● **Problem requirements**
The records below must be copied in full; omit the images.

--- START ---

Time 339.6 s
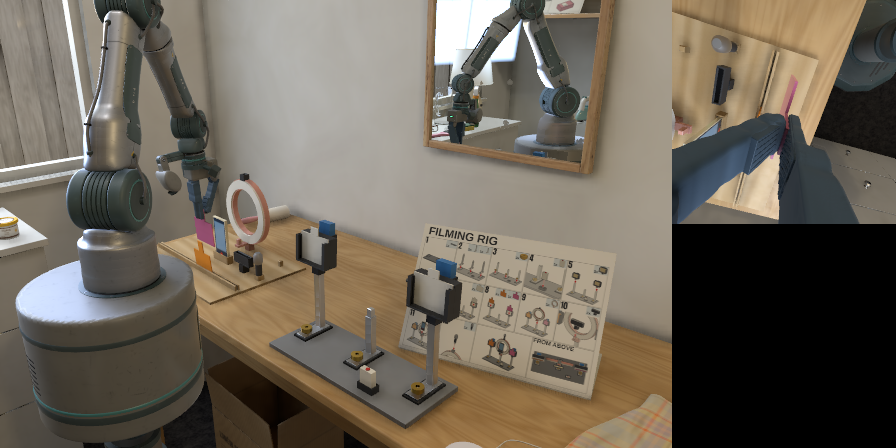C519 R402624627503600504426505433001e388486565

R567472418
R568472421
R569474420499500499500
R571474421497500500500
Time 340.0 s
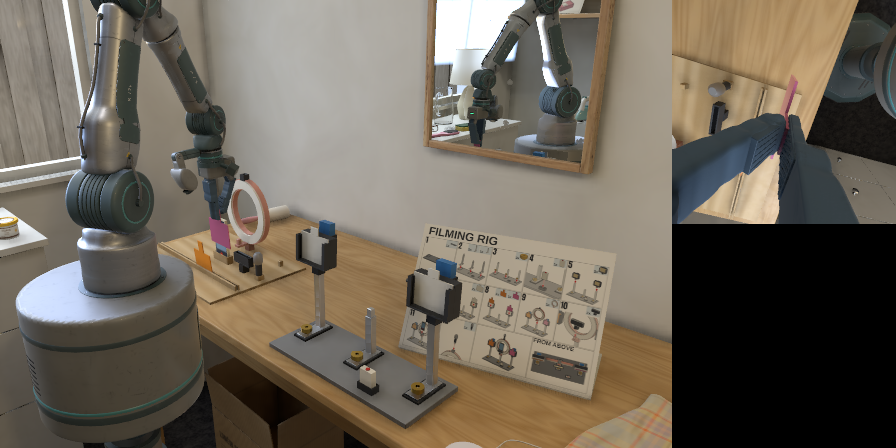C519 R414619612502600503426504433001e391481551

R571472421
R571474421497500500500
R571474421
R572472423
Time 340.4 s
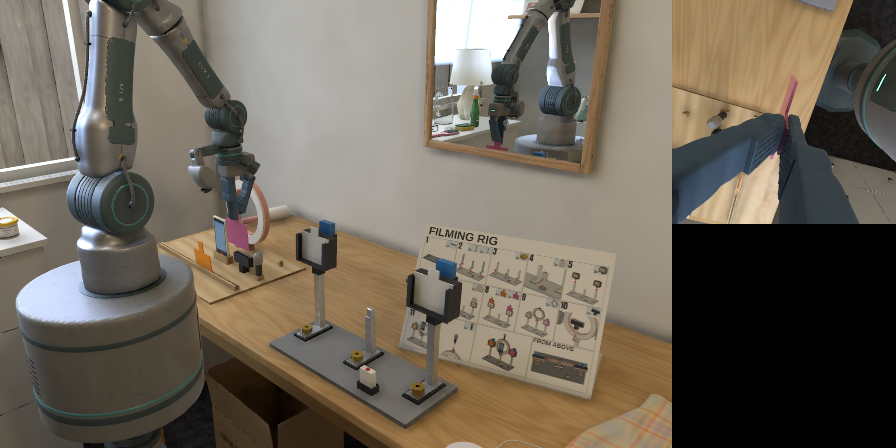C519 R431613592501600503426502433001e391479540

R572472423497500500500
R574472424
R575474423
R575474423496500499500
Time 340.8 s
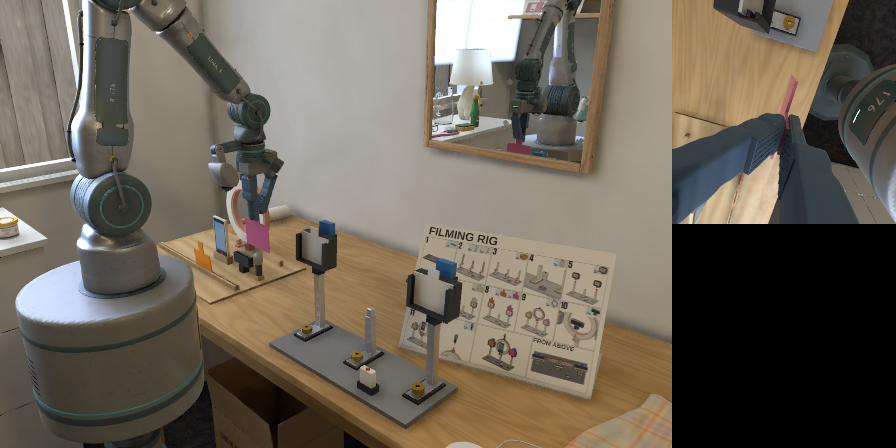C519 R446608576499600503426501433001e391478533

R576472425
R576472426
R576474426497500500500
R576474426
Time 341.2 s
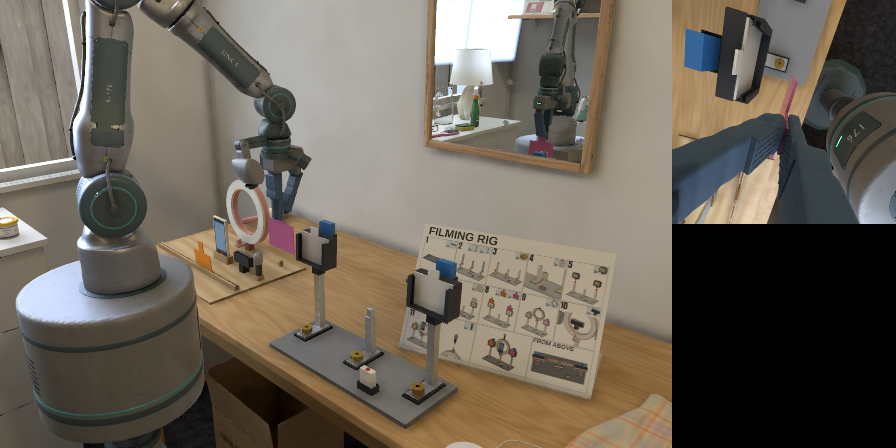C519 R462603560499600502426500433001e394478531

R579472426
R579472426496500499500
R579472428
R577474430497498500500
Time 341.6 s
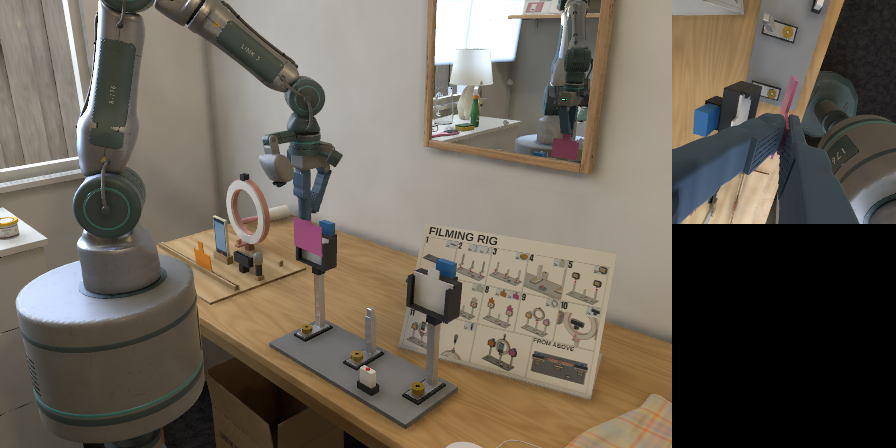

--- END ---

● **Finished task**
Time 339.6 s
C519 R402624627503600504426505433001e388486565

R567472418
R568472421
R569474420499500499500
R571474421497500500500
Time 340.0 s
C519 R414619612502600503426504433001e391481551

R571472421
R571474421497500500500
R571474421
R572472423
Time 340.4 s
C519 R431613592501600503426502433001e391479540

R572472423497500500500
R574472424
R575474423
R575474423496500499500
Time 340.8 s
C519 R446608576499600503426501433001e391478533

R576472425
R576472426
R576474426497500500500
R576474426
Time 341.2 s
C519 R462603560499600502426500433001e394478531

R579472426
R579472426496500499500
R579472428
R577474430497498500500
Time 341.6 s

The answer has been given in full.